W naszej parafii w I Niedzielę Wielkiego Postu konsekrowałem obecnością Największego Sakramentu nową monstrancję, która z serce i wiarą oraz zaangażowaniem zrobił pan Robert Gubała.
Naczynia liturgiczne z drzewa i z porcelany jakie mamy w naszej kaplicy: dwa kielichy, pateny i monstrancję są wyrazem odejścia od „bizantyjskiej” wizji liturgii przepełnionej złotem i przepychem.
Liturgia współczesności ma nieść w sobie prostotę i schludną estetykę bez przepychu.
Podobne naczynia liturgiczne są używane w misyjnych terenach. W nich ludzie dostrzegają „zwykłość” i bliskość.
Znany z filmu Kler kawałek „złoty, a skromny” nie charakteryzuje ducha liturgii sprawowanej w kaplicy parafii KKN św.

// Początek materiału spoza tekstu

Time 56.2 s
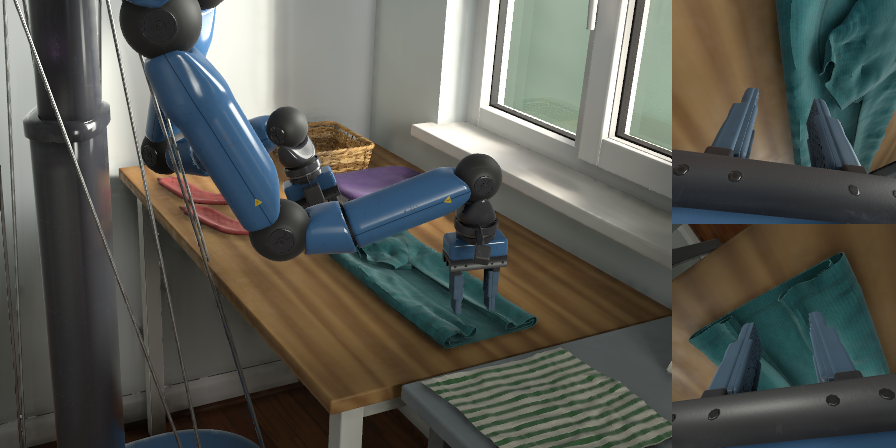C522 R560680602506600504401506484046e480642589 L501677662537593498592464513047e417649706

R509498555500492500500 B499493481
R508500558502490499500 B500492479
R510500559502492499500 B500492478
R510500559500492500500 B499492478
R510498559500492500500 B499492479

Michała Archanioła w Rybniku.
Raczej bliżej nam do klimatu katakumb czyli małej wspólnoty zgromadzonej w duchu wiary, niż przepychu katedr, które w liturgii celebrują „teatralnie” obrzęd, bardziej niż wiarę.
Prostota, świeca, drewniane naczynia liturgiczne nie mają symbolizować potęgi i bogactwa Kościoła, ale potęgę wiary ludzi ją celebrujących.